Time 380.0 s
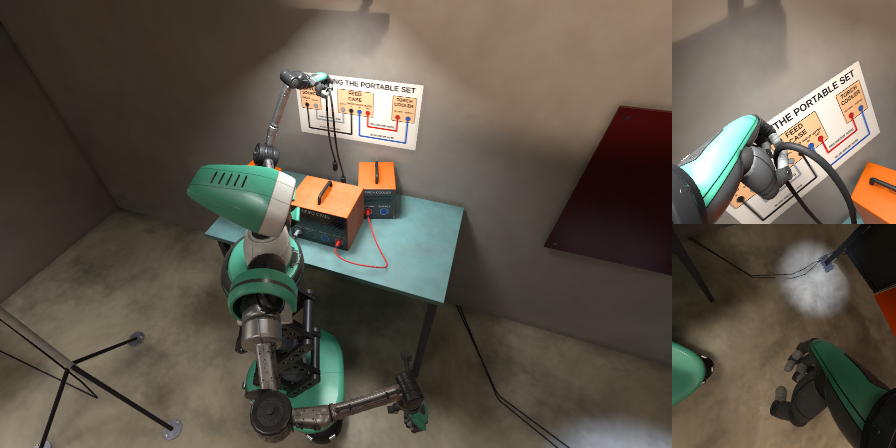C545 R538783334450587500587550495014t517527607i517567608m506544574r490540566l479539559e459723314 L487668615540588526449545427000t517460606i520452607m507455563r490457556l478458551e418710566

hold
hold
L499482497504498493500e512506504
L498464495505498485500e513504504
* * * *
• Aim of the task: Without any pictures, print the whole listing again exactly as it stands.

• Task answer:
Time 380.0 s
C545 R538783334450587500587550495014t517527607i517567608m506544574r490540566l479539559e459723314 L487668615540588526449545427000t517460606i520452607m507455563r490457556l478458551e418710566

hold
hold
L499482497504498493500e512506504
L498464495505498485500e513504504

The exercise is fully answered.